Let’s say there is now an investigation. The problematical boss is incensed. After all I’ve done for them! Look at my high standards! Look at my professionalism! If people got upset it was their own stupid fault! They shouldn’t be woke, so snowflaky. They were opposing me, it was a conspiracy to prevent reform. This boss has become so separated from their emotions that they are unable to recognise or value emotions in others. They have lost any kindness they once had. They have become detached from bodily awareness: they prize their ‘toughness’. A punishing schedule at the gym or training for marathons is all part of how they keep going. They’re puzzled when they develop hypertension, mysterious headaches or gut problems.
It is impossible to keep the investigation confidential and news of it leaks out. More evidence piles in. They have to leave. They may make a faux apology where they are sorry for upsetting people but conspicuously not sorry for the behaviour.
That’s the stage when they may turn up in my coaching room. Their dominant emotion is still anger. Others see them as perpetrators but they see themselves as victims. They can’t access words to describe their feelings. Their personal lives may be in ruins because they are not pussycats at home, they do the same behaviour there. Sometimes they are already estranged from their children: today’s teenagers are unforgiving of arrogance or intimidation.
These clients are profoundly sorry for themselves.
I am sorry too. Their behaviour has been odious, of that there is usually little doubt, but I see the lonely, scared child of emotionally immature parents who is emotionally immature themselves and has no way of getting their needs met other than by force. Now that has been exposed, what’s left?
Renewal
With a client who is willing to learn, we start from the ground up. We look at how the behaviour developed. We see it as the survival mechanism that it truly was in childhood, but that has long outlived its usefulness.

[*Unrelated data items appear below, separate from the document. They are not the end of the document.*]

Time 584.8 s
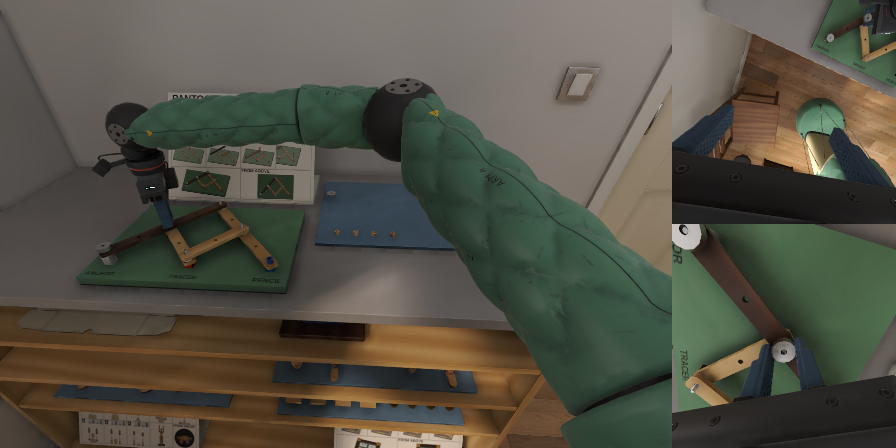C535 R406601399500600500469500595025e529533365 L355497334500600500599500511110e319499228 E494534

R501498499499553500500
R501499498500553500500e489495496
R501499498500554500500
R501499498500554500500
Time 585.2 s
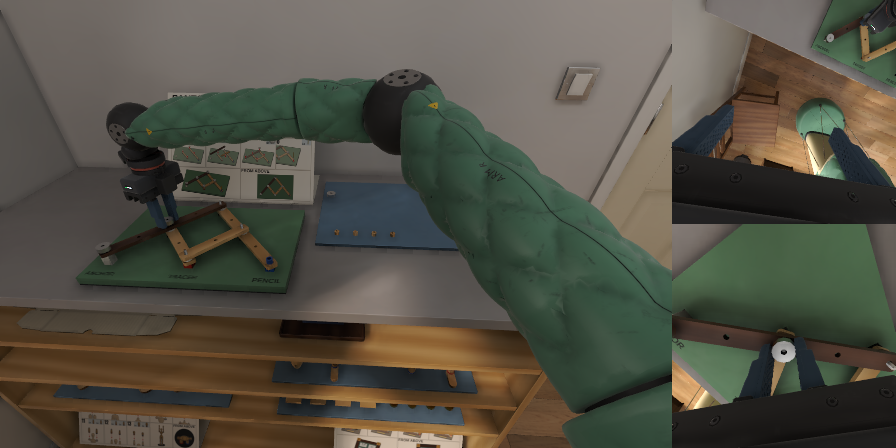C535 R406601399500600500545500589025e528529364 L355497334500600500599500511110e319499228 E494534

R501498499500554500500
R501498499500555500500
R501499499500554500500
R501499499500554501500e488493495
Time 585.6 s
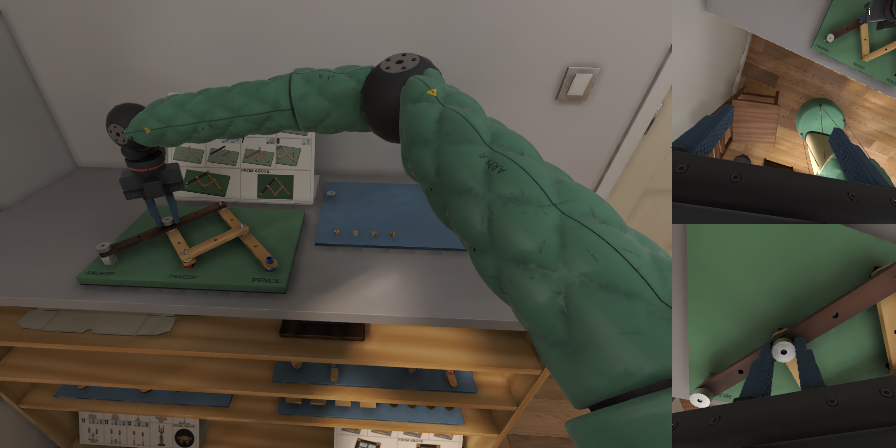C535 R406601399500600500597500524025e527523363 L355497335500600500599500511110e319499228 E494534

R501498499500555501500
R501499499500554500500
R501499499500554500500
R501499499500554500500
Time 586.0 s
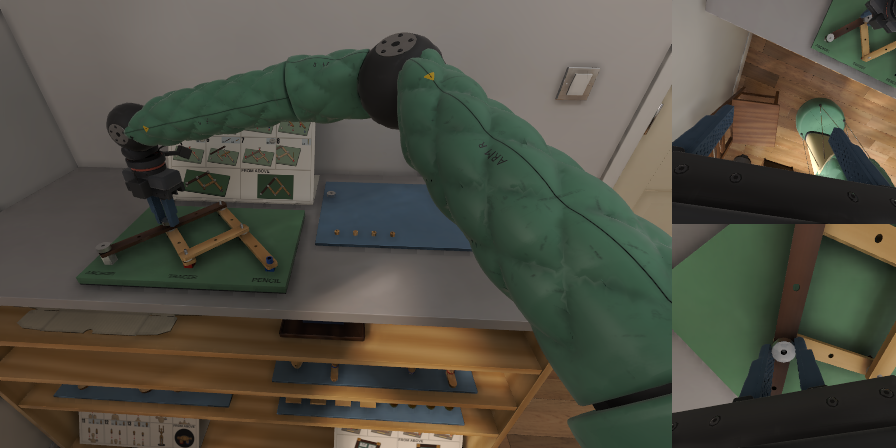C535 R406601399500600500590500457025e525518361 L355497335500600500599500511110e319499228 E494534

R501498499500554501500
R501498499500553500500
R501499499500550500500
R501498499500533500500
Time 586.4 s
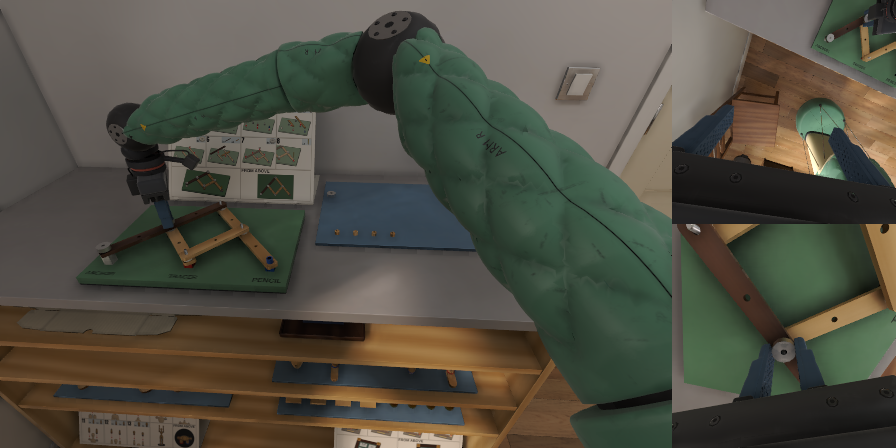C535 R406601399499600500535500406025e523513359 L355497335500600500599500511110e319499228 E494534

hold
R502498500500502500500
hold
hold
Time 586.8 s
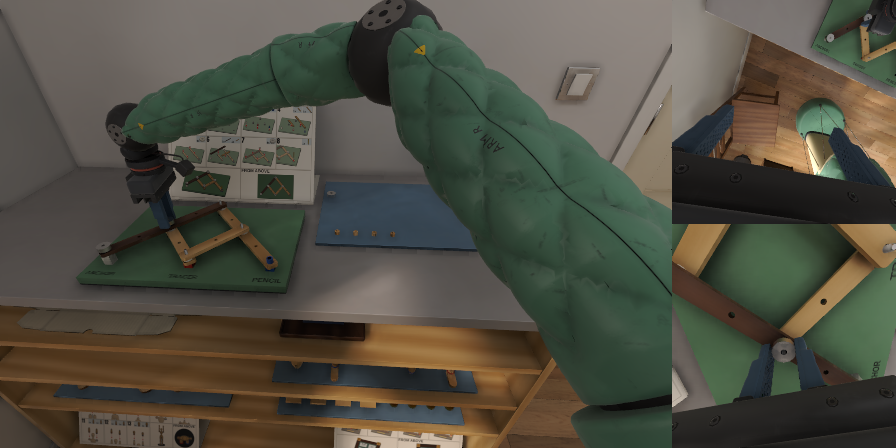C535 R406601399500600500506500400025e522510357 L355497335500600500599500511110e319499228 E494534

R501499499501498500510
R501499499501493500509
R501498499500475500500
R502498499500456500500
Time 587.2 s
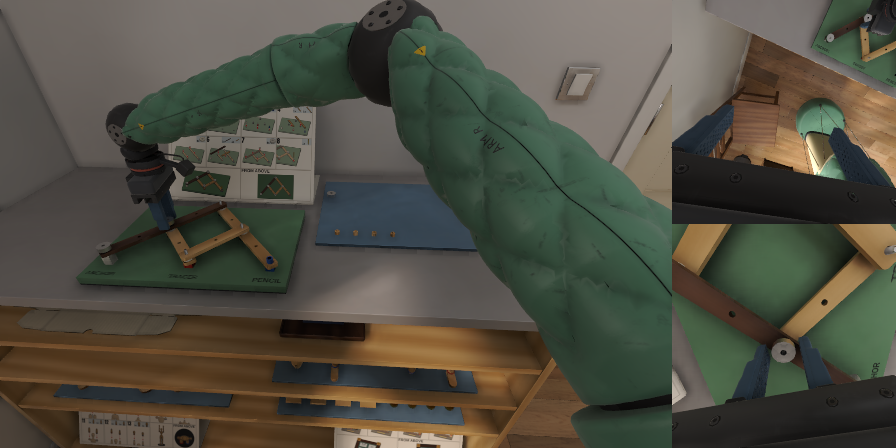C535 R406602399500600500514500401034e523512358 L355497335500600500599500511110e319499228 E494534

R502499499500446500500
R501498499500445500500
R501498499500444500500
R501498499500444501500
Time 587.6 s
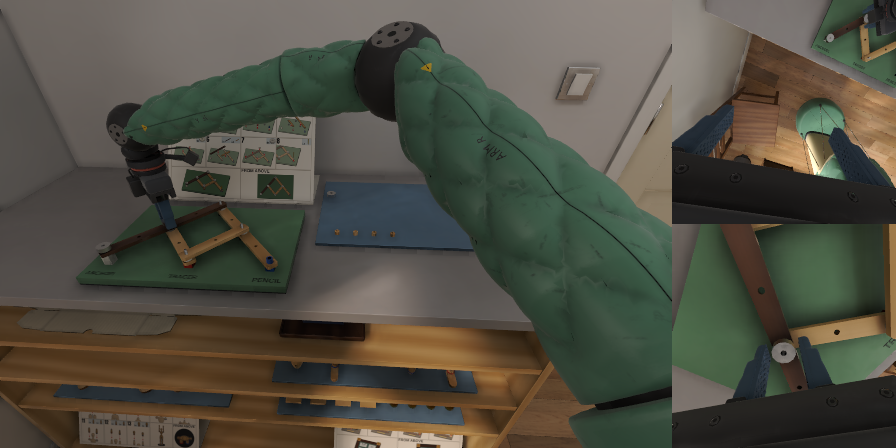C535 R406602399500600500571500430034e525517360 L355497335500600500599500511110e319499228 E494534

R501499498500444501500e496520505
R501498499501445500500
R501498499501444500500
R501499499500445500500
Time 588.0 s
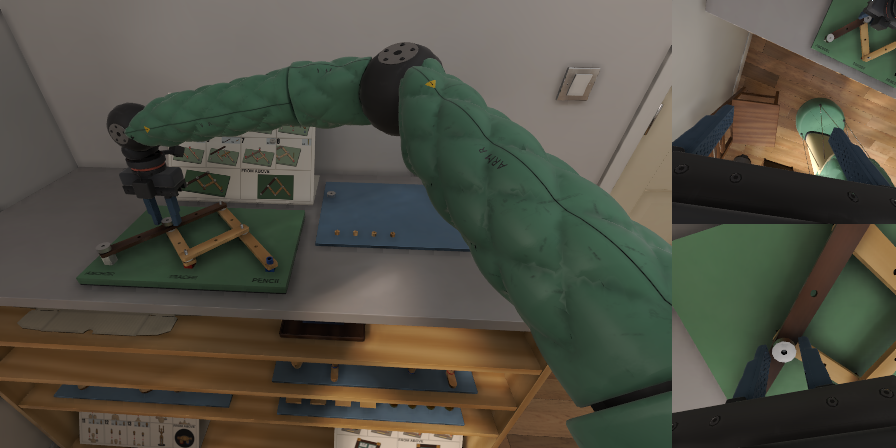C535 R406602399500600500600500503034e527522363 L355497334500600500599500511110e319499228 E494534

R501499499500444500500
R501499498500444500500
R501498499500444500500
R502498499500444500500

I offer them ideas about alternative, more effective ways of influencing. We look at the difference between criticism and feedback, between intention and impact, including why yelling does not get you what you want and never has. We examine the implausibility of their claim that they cannot prevent their angry outbursts. We identify the differences between shame, guilt and remorse. We discuss how not to be right all the time. We consider how to make amends. We seek the healthy self that is always there somewhere. We explore what it means to be emotionally mature.
This is hard and often painful work. The tipping point is when the client can accept at least some personal responsibility for the mayhem they have caused. At some level, people in these situations do understand that their lifetime habits of aggression have come at a high personal cost in mental and physical wellbeing. That is often where the long path begins to a different way of being and to a renewed career.